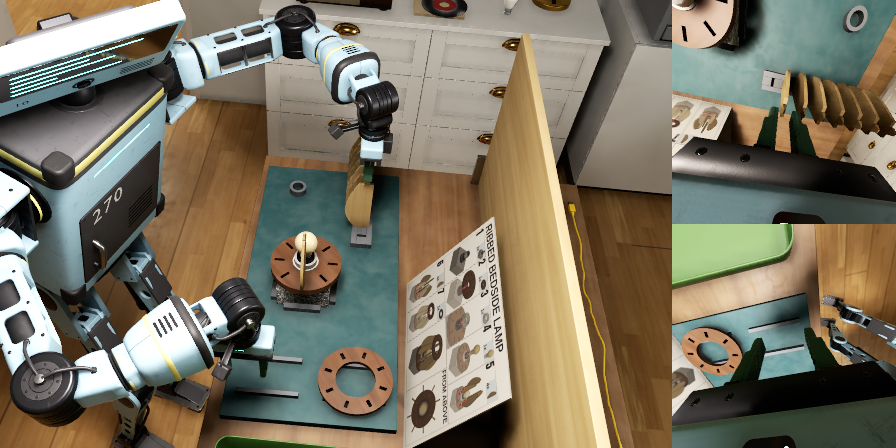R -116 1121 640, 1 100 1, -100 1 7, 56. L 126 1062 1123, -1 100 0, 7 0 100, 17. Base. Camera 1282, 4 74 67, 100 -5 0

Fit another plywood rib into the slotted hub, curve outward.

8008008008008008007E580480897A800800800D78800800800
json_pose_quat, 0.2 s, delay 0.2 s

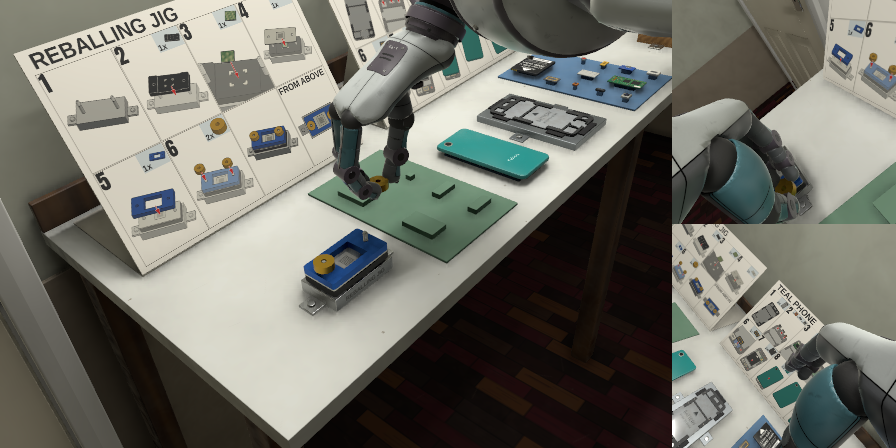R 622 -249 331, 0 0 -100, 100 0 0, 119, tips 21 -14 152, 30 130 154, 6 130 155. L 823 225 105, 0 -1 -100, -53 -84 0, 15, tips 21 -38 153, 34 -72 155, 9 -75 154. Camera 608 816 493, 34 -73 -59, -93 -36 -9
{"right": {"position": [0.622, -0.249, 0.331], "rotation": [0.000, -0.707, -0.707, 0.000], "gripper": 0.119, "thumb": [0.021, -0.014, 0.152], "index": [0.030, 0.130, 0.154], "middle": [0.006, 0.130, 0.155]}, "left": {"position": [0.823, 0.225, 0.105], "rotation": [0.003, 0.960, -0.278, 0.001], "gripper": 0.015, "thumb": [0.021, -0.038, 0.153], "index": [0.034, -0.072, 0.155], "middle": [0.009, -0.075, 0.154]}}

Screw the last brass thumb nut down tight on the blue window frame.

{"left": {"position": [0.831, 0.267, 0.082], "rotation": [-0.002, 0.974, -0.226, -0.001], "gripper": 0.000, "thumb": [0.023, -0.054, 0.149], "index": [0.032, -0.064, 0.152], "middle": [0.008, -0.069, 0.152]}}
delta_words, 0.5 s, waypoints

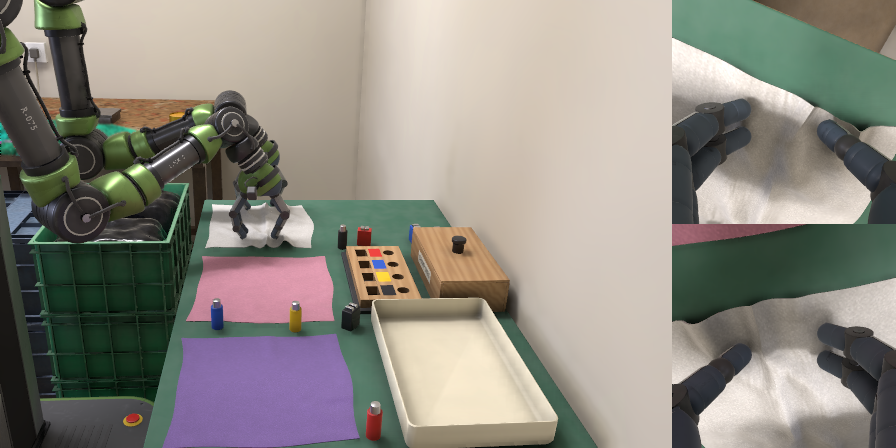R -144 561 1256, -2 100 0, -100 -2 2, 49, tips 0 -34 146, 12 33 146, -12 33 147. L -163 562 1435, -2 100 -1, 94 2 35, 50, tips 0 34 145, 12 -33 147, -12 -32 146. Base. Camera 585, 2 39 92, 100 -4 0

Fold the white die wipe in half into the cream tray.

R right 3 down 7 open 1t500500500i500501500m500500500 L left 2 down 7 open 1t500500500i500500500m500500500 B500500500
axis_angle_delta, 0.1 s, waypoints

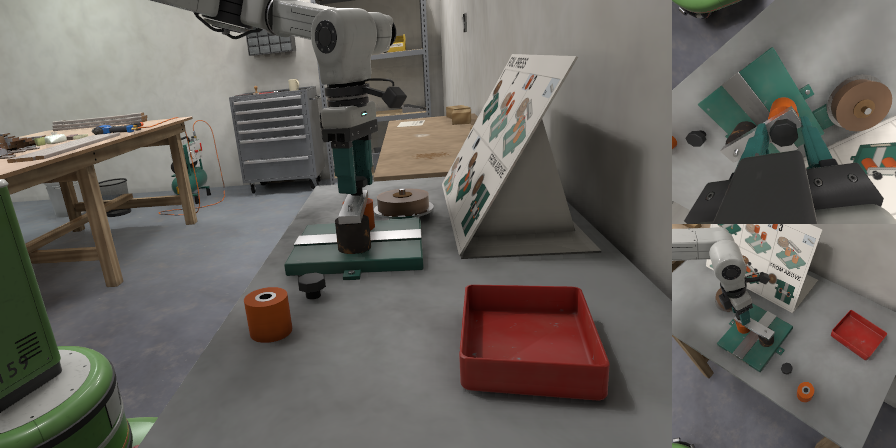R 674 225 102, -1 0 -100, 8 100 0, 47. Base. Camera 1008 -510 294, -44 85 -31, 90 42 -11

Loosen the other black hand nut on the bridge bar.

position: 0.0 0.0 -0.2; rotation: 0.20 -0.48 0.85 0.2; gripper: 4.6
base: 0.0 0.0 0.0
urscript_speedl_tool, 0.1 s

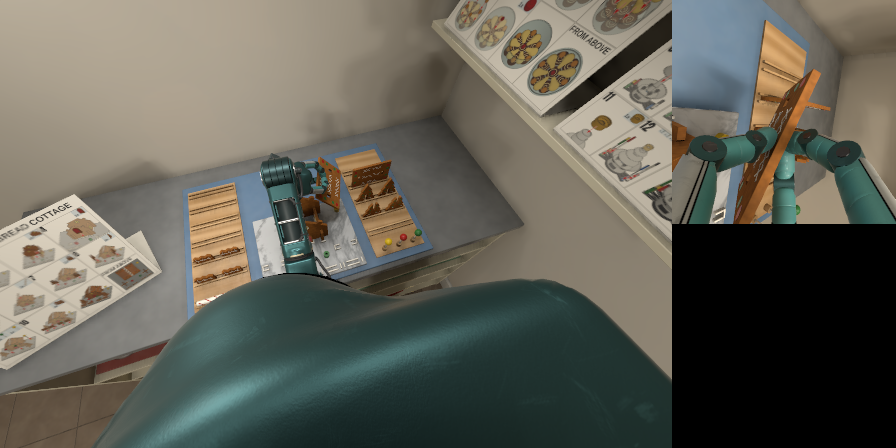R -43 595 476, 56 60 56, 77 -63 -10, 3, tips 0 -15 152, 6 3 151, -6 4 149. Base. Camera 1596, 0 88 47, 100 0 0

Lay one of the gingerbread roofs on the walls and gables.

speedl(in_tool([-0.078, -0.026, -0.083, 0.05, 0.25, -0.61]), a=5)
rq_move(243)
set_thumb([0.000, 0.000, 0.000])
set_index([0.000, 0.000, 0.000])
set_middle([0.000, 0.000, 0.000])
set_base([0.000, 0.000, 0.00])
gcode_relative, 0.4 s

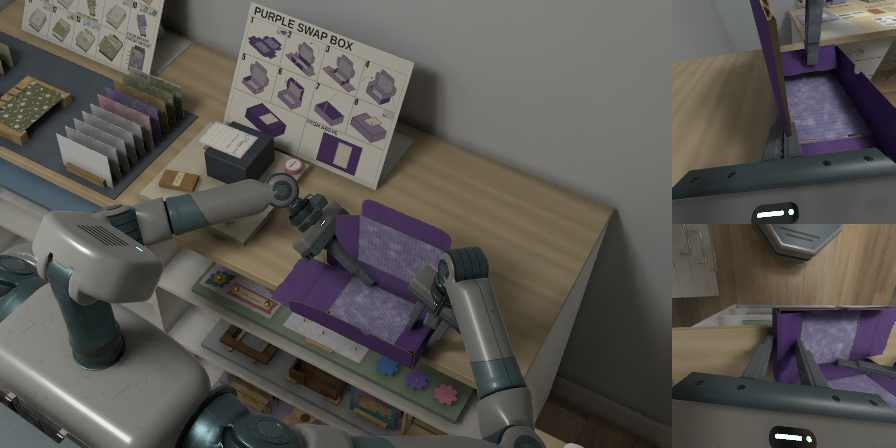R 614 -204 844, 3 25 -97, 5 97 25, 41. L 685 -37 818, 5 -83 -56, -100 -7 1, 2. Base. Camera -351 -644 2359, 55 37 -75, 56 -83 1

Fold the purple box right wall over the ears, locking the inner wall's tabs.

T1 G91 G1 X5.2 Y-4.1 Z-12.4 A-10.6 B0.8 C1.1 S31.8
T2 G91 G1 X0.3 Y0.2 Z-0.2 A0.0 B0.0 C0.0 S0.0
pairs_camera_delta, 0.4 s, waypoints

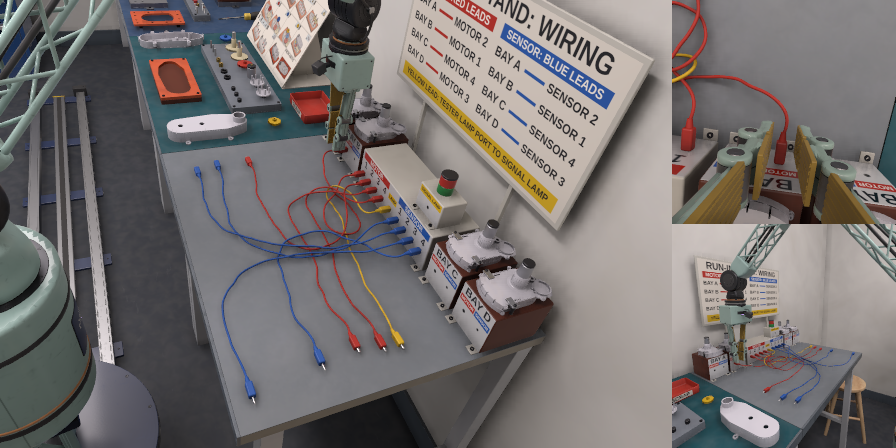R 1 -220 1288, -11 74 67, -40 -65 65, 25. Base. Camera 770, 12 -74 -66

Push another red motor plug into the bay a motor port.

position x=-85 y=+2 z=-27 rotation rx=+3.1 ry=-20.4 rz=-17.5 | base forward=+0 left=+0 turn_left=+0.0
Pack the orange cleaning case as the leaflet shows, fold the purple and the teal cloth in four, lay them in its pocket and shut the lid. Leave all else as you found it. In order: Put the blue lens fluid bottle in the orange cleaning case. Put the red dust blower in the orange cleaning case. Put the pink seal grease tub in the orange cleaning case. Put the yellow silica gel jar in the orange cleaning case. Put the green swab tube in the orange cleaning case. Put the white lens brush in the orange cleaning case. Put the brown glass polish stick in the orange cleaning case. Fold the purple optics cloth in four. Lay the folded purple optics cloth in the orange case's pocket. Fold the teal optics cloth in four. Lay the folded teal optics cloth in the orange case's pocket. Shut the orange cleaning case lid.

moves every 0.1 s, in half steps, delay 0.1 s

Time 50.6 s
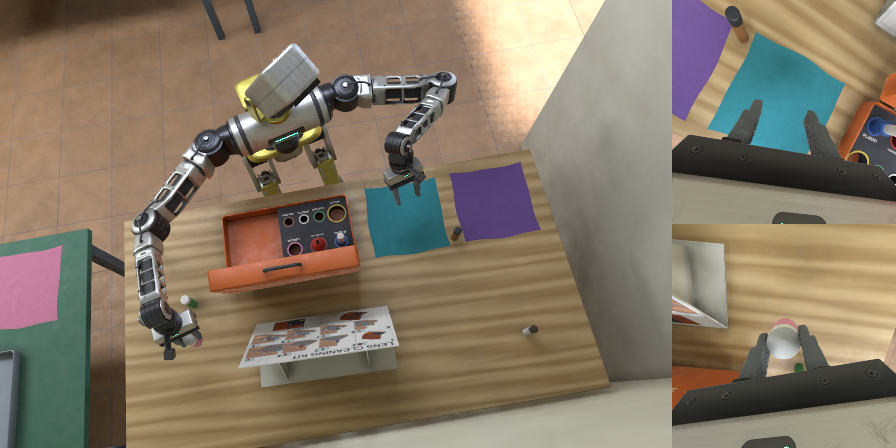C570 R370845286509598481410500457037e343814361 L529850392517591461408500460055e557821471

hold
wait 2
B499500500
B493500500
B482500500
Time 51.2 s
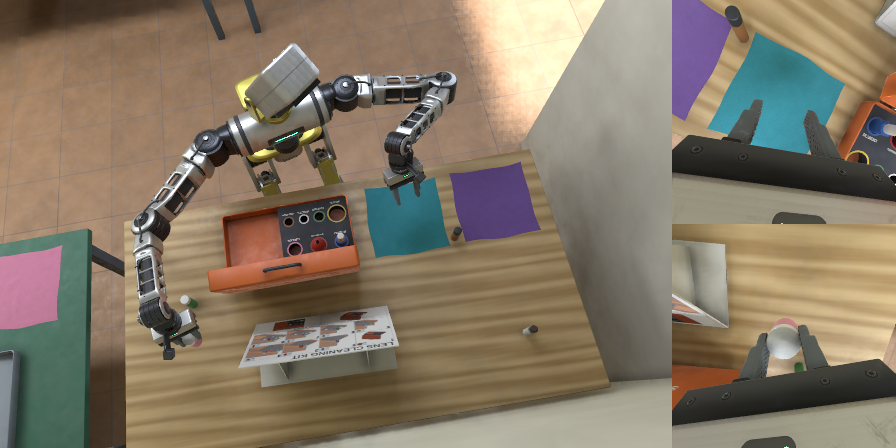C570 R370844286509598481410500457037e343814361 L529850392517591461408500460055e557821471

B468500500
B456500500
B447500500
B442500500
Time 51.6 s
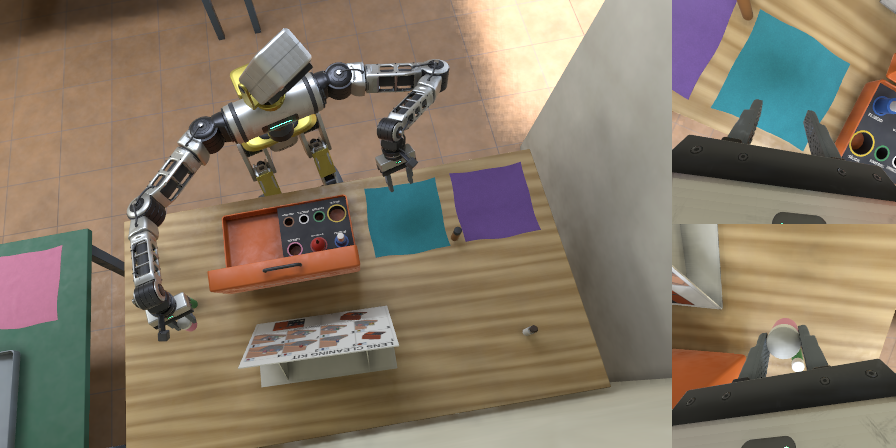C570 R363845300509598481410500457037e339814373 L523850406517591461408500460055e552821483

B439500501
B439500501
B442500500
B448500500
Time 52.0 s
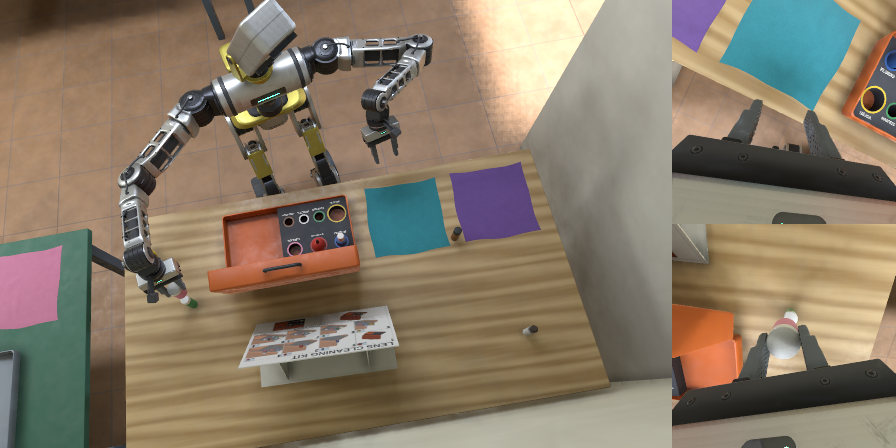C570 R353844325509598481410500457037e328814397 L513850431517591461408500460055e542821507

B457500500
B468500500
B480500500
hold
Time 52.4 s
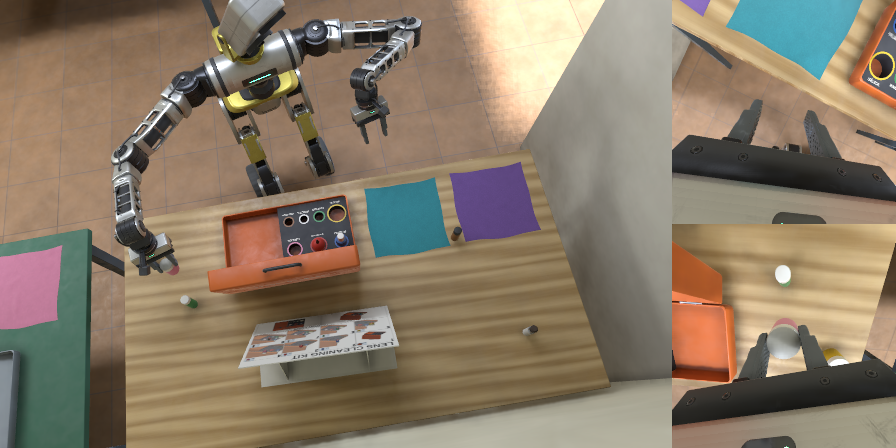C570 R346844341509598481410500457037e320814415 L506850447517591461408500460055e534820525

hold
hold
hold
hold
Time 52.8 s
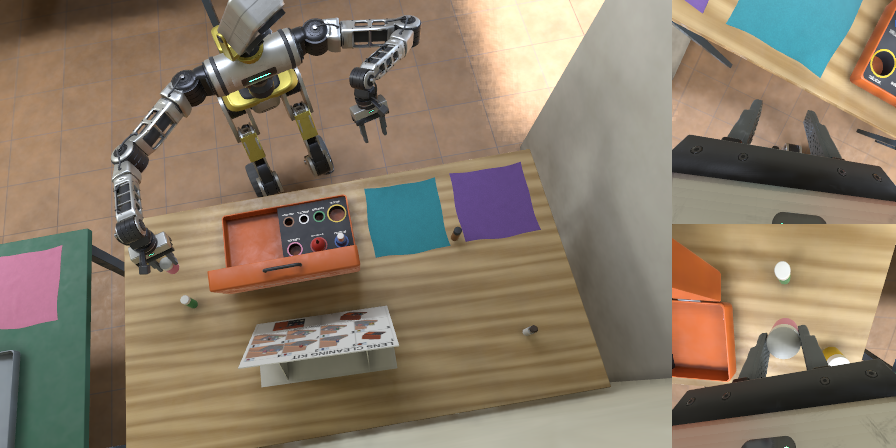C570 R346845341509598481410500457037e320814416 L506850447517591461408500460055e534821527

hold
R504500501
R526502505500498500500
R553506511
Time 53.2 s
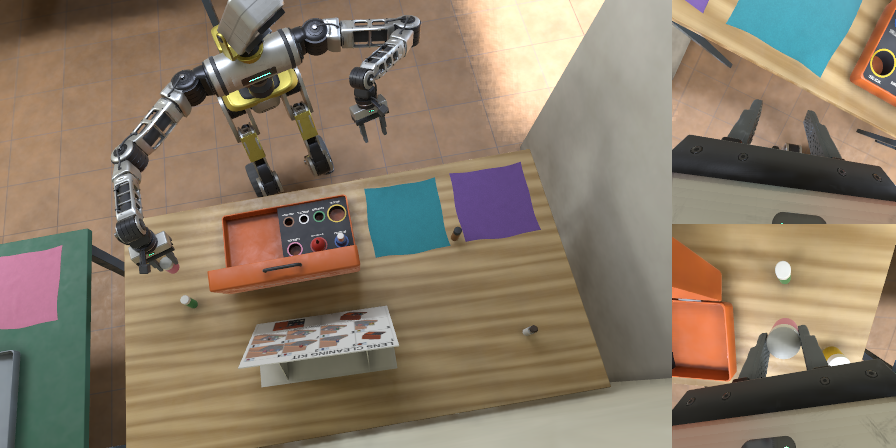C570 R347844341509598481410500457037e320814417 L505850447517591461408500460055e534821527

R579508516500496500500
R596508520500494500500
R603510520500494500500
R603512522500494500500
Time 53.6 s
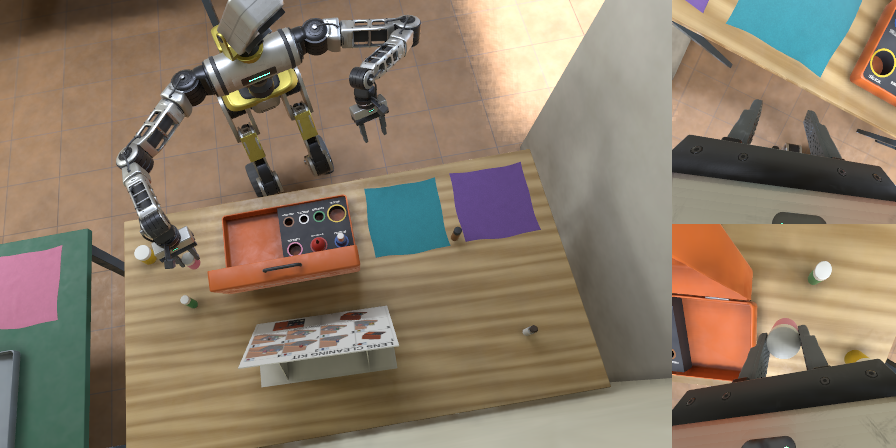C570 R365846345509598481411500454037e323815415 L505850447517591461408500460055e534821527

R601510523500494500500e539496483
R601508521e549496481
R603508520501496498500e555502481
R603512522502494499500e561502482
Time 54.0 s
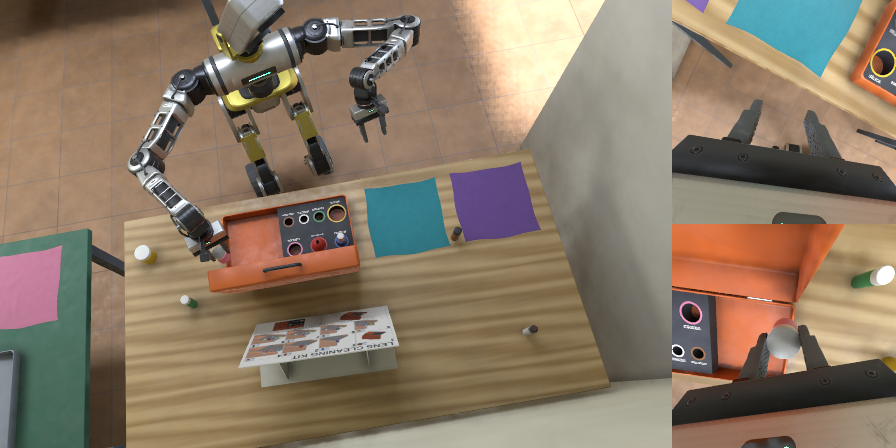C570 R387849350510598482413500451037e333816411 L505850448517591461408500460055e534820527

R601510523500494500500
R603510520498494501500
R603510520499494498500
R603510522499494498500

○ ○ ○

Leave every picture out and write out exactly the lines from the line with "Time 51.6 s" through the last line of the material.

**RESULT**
Time 51.6 s
C570 R363845300509598481410500457037e339814373 L523850406517591461408500460055e552821483

B439500501
B439500501
B442500500
B448500500
Time 52.0 s
C570 R353844325509598481410500457037e328814397 L513850431517591461408500460055e542821507

B457500500
B468500500
B480500500
hold
Time 52.4 s
C570 R346844341509598481410500457037e320814415 L506850447517591461408500460055e534820525

hold
hold
hold
hold
Time 52.8 s
C570 R346845341509598481410500457037e320814416 L506850447517591461408500460055e534821527

hold
R504500501
R526502505500498500500
R553506511
Time 53.2 s
C570 R347844341509598481410500457037e320814417 L505850447517591461408500460055e534821527

R579508516500496500500
R596508520500494500500
R603510520500494500500
R603512522500494500500
Time 53.6 s
C570 R365846345509598481411500454037e323815415 L505850447517591461408500460055e534821527

R601510523500494500500e539496483
R601508521e549496481
R603508520501496498500e555502481
R603512522502494499500e561502482
Time 54.0 s
C570 R387849350510598482413500451037e333816411 L505850448517591461408500460055e534820527

R601510523500494500500
R603510520498494501500
R603510520499494498500
R603510522499494498500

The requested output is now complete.